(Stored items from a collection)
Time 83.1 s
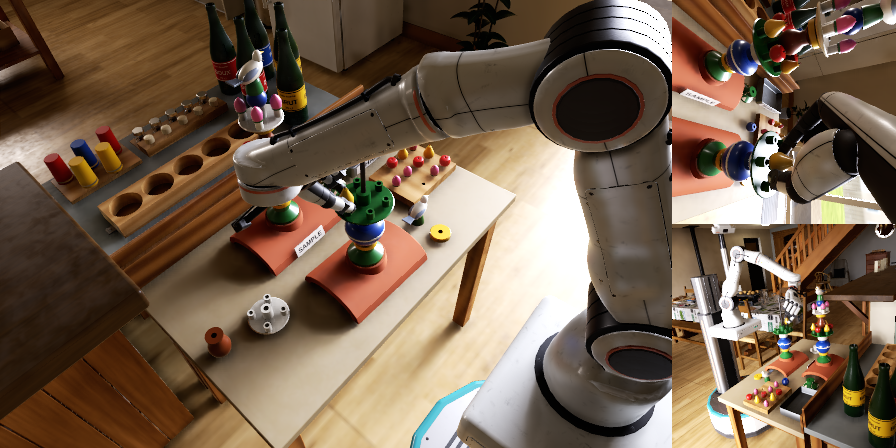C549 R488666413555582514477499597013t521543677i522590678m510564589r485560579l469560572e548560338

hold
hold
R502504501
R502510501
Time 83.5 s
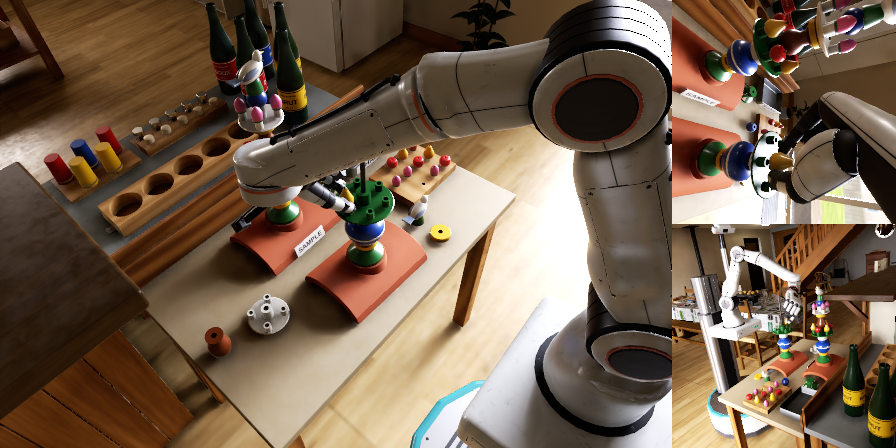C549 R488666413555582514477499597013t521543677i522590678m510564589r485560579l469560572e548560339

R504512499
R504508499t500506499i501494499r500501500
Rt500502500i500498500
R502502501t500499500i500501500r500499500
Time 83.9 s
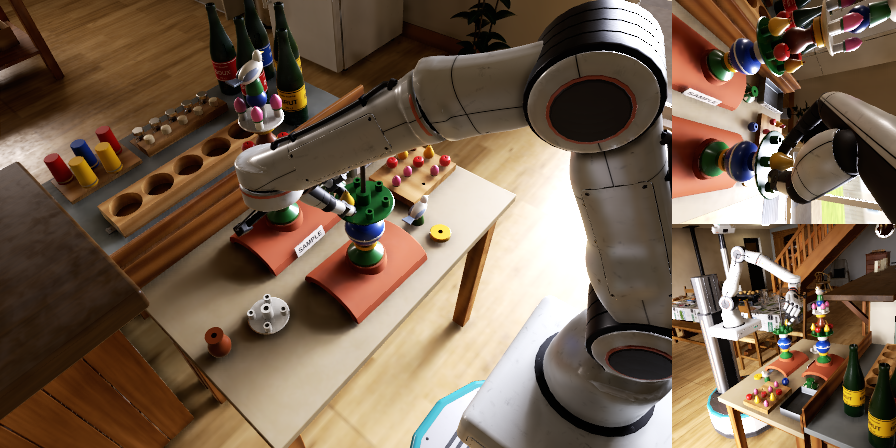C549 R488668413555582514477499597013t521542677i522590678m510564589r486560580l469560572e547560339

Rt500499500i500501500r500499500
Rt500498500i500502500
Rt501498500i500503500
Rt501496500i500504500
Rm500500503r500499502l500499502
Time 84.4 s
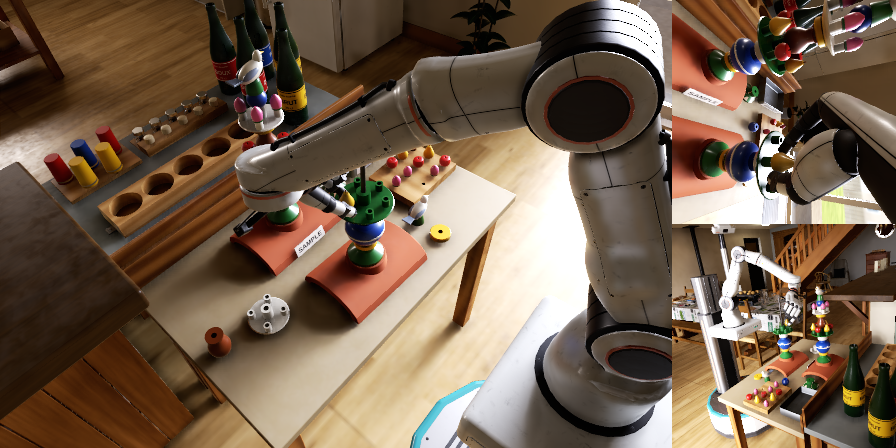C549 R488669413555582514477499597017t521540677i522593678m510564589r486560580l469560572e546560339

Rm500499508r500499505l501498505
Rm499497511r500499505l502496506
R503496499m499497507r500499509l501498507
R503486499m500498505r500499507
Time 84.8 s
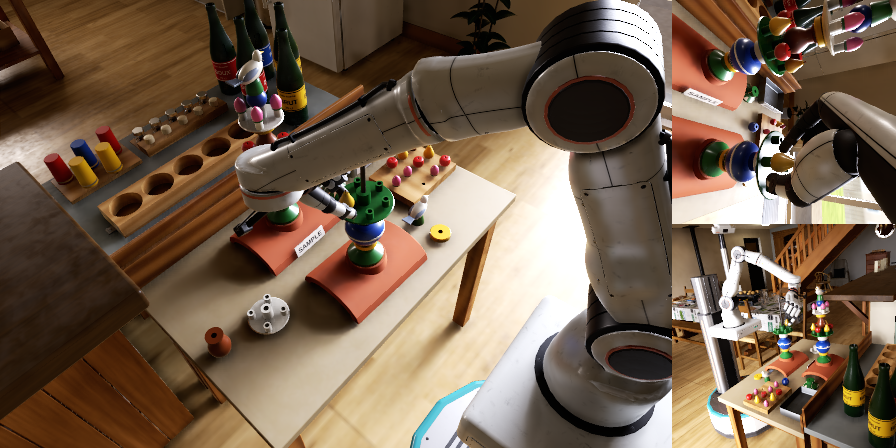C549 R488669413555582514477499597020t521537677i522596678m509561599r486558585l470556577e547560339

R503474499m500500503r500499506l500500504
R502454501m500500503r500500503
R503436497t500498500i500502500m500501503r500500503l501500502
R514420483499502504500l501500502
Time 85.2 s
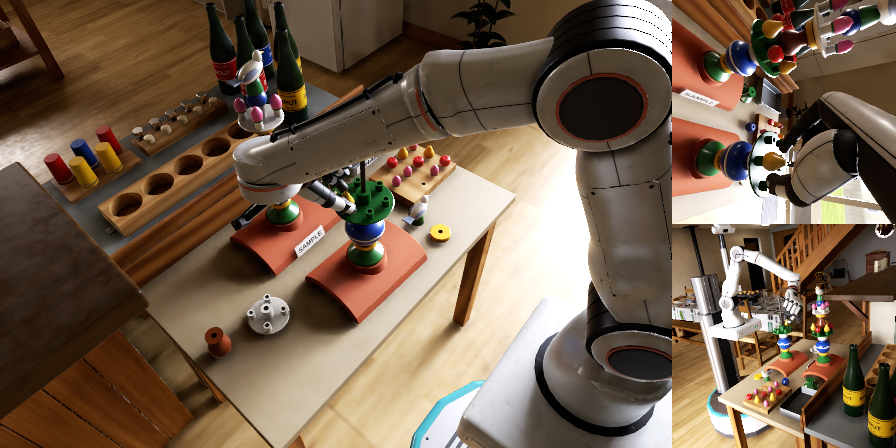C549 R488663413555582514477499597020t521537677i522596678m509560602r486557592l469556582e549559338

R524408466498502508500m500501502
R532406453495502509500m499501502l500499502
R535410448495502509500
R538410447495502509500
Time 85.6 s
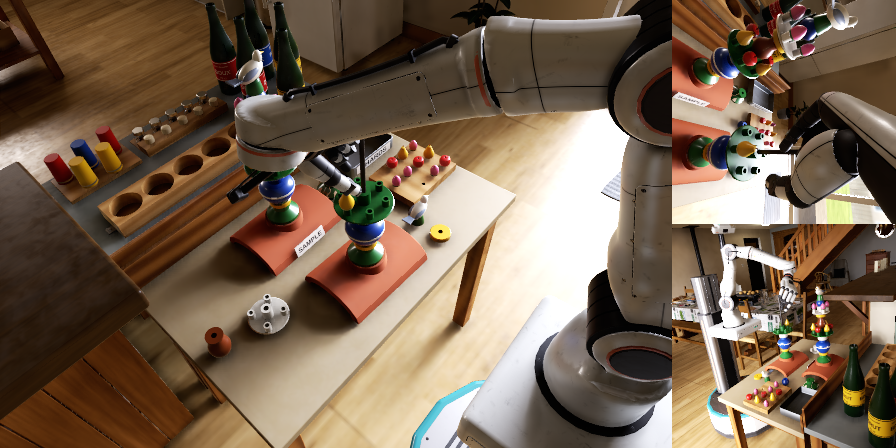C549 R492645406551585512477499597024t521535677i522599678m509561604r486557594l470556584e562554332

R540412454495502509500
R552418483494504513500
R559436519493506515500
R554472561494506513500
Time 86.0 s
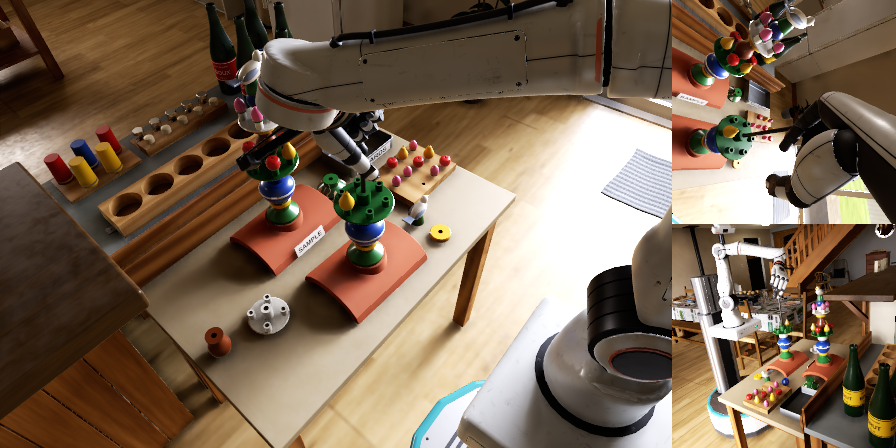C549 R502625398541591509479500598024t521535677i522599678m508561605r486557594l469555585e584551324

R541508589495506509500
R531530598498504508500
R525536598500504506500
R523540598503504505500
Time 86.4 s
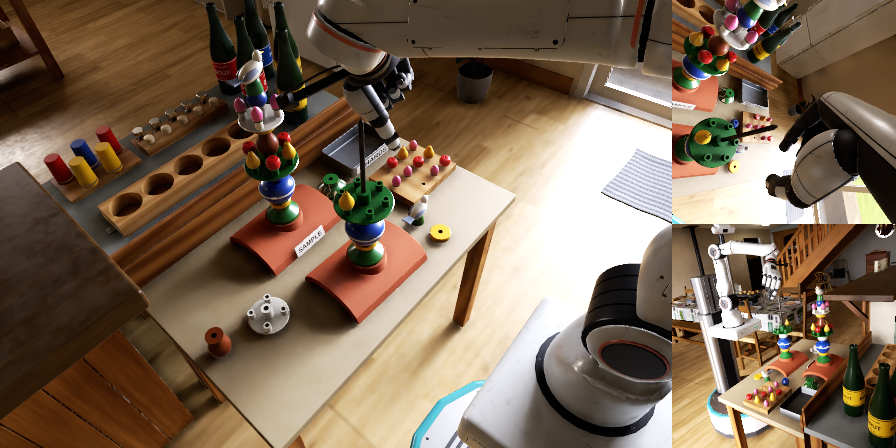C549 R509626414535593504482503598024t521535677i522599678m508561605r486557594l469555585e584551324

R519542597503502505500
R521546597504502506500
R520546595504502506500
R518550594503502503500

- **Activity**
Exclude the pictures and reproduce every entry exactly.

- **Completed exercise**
Time 83.1 s
C549 R488666413555582514477499597013t521543677i522590678m510564589r485560579l469560572e548560338

hold
hold
R502504501
R502510501
Time 83.5 s
C549 R488666413555582514477499597013t521543677i522590678m510564589r485560579l469560572e548560339

R504512499
R504508499t500506499i501494499r500501500
Rt500502500i500498500
R502502501t500499500i500501500r500499500
Time 83.9 s
C549 R488668413555582514477499597013t521542677i522590678m510564589r486560580l469560572e547560339

Rt500499500i500501500r500499500
Rt500498500i500502500
Rt501498500i500503500
Rt501496500i500504500
Rm500500503r500499502l500499502
Time 84.4 s
C549 R488669413555582514477499597017t521540677i522593678m510564589r486560580l469560572e546560339

Rm500499508r500499505l501498505
Rm499497511r500499505l502496506
R503496499m499497507r500499509l501498507
R503486499m500498505r500499507
Time 84.8 s
C549 R488669413555582514477499597020t521537677i522596678m509561599r486558585l470556577e547560339

R503474499m500500503r500499506l500500504
R502454501m500500503r500500503
R503436497t500498500i500502500m500501503r500500503l501500502
R514420483499502504500l501500502
Time 85.2 s
C549 R488663413555582514477499597020t521537677i522596678m509560602r486557592l469556582e549559338

R524408466498502508500m500501502
R532406453495502509500m499501502l500499502
R535410448495502509500
R538410447495502509500
Time 85.6 s
C549 R492645406551585512477499597024t521535677i522599678m509561604r486557594l470556584e562554332

R540412454495502509500
R552418483494504513500
R559436519493506515500
R554472561494506513500
Time 86.0 s
C549 R502625398541591509479500598024t521535677i522599678m508561605r486557594l469555585e584551324

R541508589495506509500
R531530598498504508500
R525536598500504506500
R523540598503504505500
Time 86.4 s
C549 R509626414535593504482503598024t521535677i522599678m508561605r486557594l469555585e584551324

R519542597503502505500
R521546597504502506500
R520546595504502506500
R518550594503502503500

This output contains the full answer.